For Mr. Halifax, a prosperous man now, drove daily to and from his mills, in as tasteful an equipage as any of the country gentry between here and Enderley.
His wife went down to the stream to meet him, as usual, and they came up the field-path together.
Both were changed from the John and Ursula of whom I last wrote. She, active and fresh-looking still, but settling into that fair largeness which is not unbecoming a lady of middle-age, he, inclined to a slight stoop, with the lines of his face more sharply defined, and the hair wearing away off his forehead up to the crown. Though still not a grey thread was discernible in the crisp locks at the back, which successively five little ones had pulled, and played with, and nestled in; not a sign of age, as yet, in “father’s curls.”
As soon as he had spoken to me, he looked round as usual for his children, and asked if the boys and Maud would be home to tea?
“I think Guy and Walter never do come home in time when they go over to the manor-house.”
“They’re young—let them enjoy themselves,” said the father, smiling. “And you know, love, of all our ‘fine’ friends, there are none you so heartily approve of as the Oldtowers.”

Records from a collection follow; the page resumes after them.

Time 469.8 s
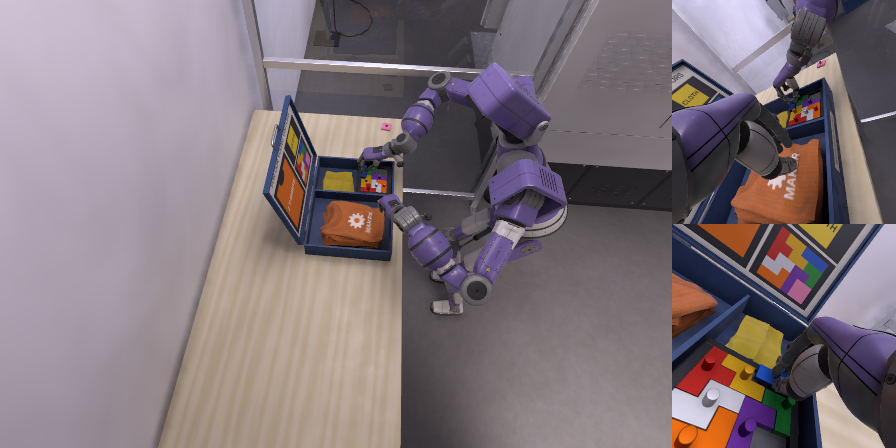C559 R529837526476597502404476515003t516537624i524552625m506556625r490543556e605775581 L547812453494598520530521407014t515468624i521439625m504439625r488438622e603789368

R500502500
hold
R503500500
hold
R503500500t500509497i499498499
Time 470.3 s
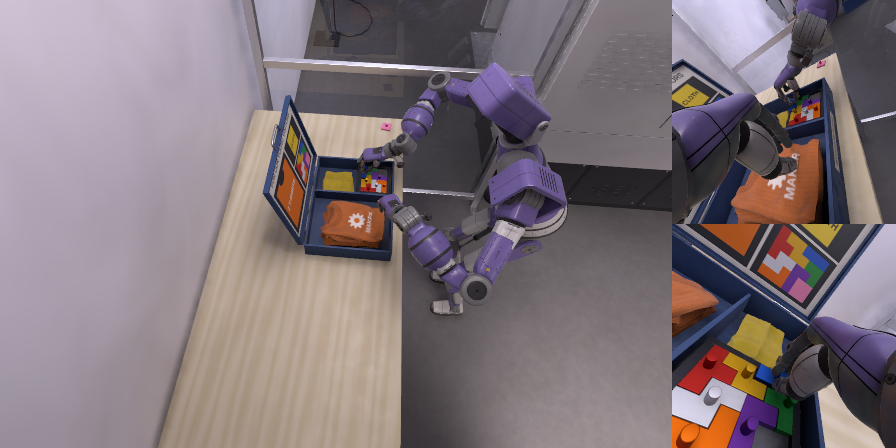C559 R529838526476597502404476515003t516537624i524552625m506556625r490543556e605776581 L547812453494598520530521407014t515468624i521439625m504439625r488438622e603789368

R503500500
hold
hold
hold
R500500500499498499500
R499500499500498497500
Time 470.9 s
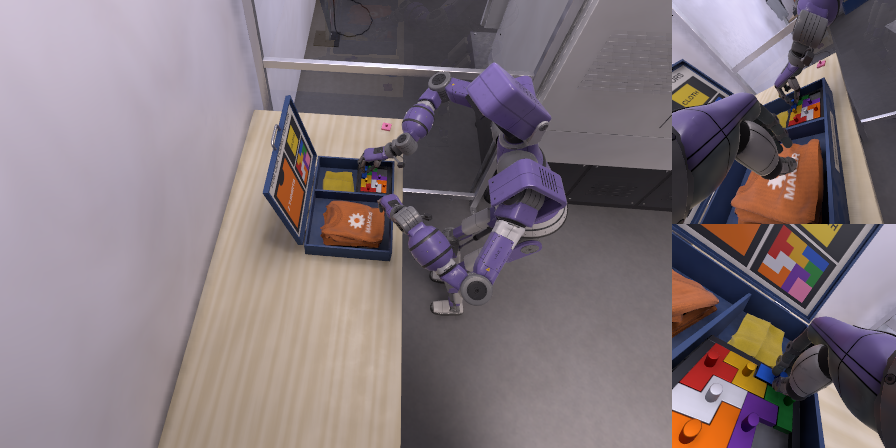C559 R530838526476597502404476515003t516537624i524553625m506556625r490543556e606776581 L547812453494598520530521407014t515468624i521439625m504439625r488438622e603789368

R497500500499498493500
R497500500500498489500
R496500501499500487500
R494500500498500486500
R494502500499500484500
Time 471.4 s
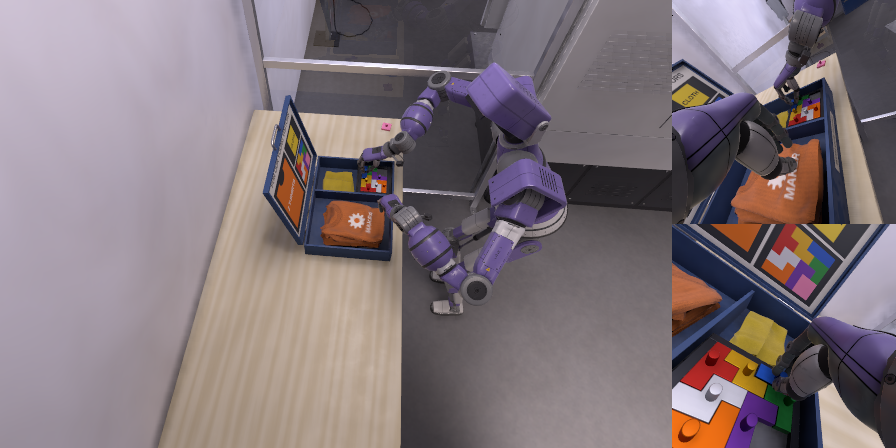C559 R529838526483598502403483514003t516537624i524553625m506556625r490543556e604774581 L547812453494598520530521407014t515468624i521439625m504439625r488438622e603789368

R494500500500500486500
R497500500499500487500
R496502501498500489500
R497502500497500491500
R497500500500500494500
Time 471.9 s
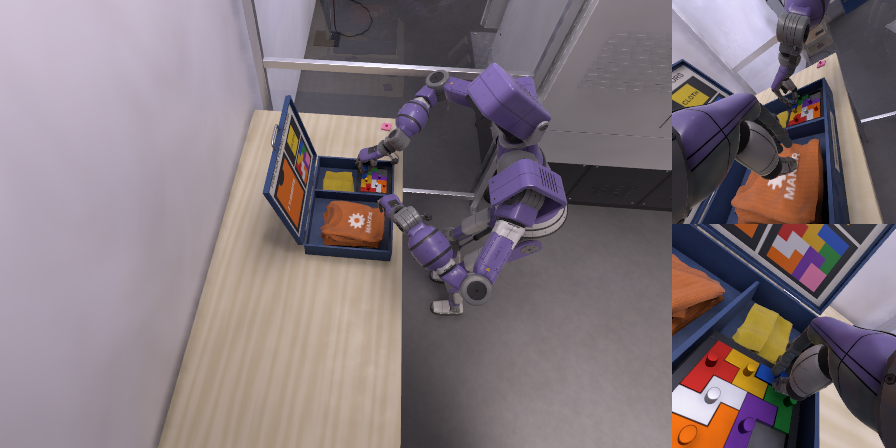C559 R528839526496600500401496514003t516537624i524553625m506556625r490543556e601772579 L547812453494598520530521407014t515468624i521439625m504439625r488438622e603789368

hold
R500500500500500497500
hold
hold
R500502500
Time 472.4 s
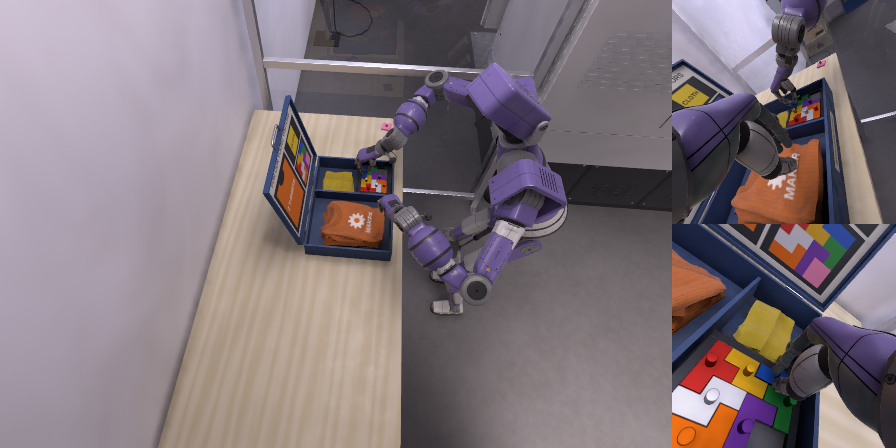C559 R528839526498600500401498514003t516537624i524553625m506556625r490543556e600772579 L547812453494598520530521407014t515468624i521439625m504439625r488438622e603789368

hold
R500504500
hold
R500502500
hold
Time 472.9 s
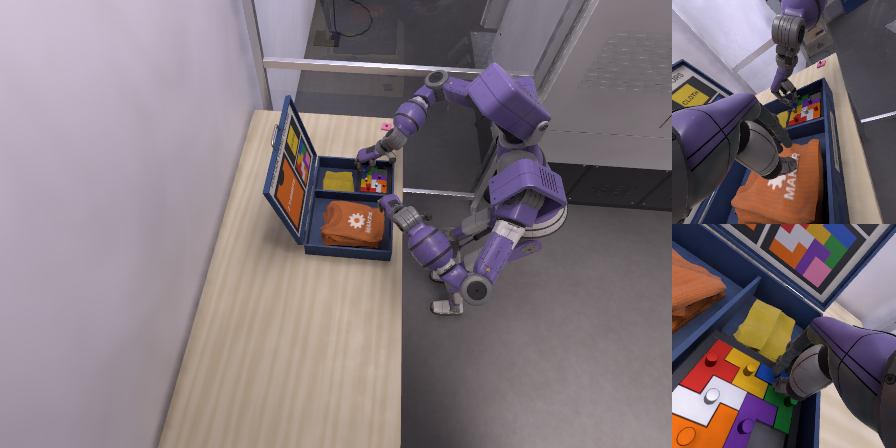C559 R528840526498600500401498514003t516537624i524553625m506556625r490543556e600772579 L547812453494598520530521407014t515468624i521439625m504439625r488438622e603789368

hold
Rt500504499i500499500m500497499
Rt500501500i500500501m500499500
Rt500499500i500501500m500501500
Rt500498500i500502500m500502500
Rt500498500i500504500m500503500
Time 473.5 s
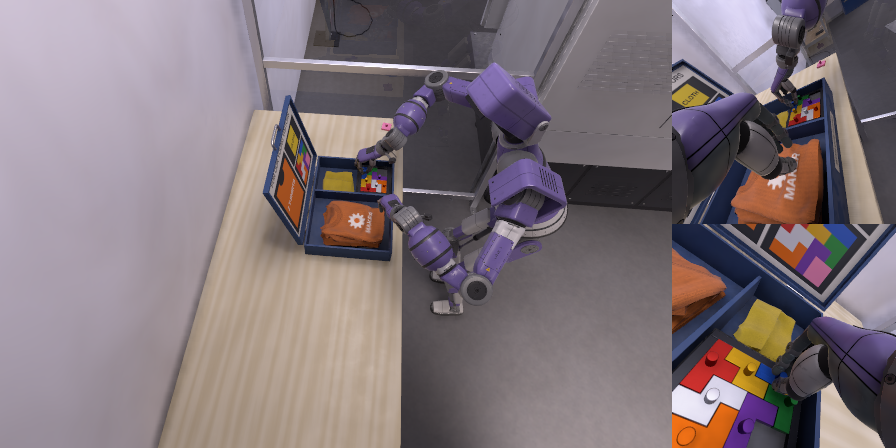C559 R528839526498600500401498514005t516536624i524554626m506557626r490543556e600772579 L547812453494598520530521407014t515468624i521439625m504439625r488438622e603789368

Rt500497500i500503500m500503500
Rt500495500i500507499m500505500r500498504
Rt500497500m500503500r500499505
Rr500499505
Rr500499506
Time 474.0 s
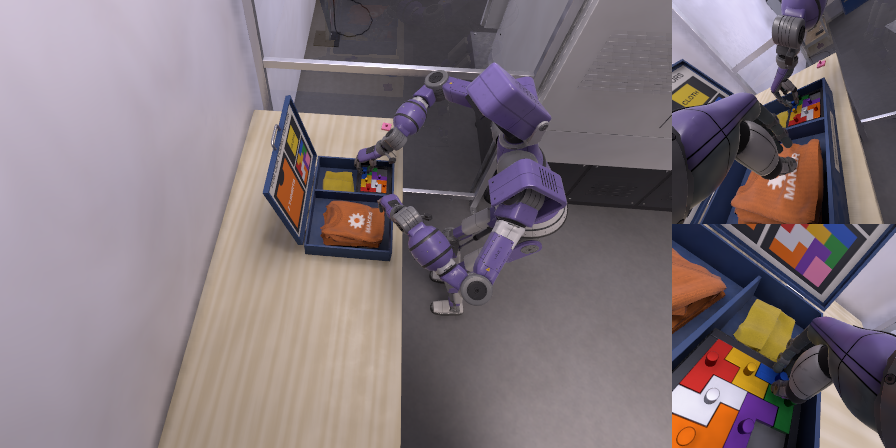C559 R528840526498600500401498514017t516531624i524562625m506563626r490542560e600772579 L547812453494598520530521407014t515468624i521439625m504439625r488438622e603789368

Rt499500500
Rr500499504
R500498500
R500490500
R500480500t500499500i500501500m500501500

These were not of the former race. Good old Sir Ralph had gone to his rest, and Sir Herbert reigned in his stead; Sir Herbert, who in his dignified gratitude never forgot a certain election day, when he first made the personal acquaintance of Mr. Halifax. The manor-house family brought several other “county families” to our notice, or us to theirs. These, when John’s fortunes grew rapidly—as many another fortune grew, in the beginning of the thirty years’ peace, when unknown, petty manufacturers first rose into merchant princes and cotton lords—these gentry made a perceptible distinction, often amusing enough to us, between John Halifax, the tanner of Norton Bury, and Mr. Halifax, the prosperous owner of Enderley Mills. Some of them, too, were clever enough to discover, what a pleasant and altogether “visitable” lady was Mrs. Halifax, daughter of the late Mr. March, a governor in the West Indies, and cousin of Mr. Brithwood of the Mythe. But Mrs. Halifax, with quiet tenacity, altogether declined being visited as anything but Mrs. Halifax, wife of John Halifax, tanner, or mill-owner, or whatever he might be. All honours and all civilities that did not come through him, and with him, were utterly valueless to her.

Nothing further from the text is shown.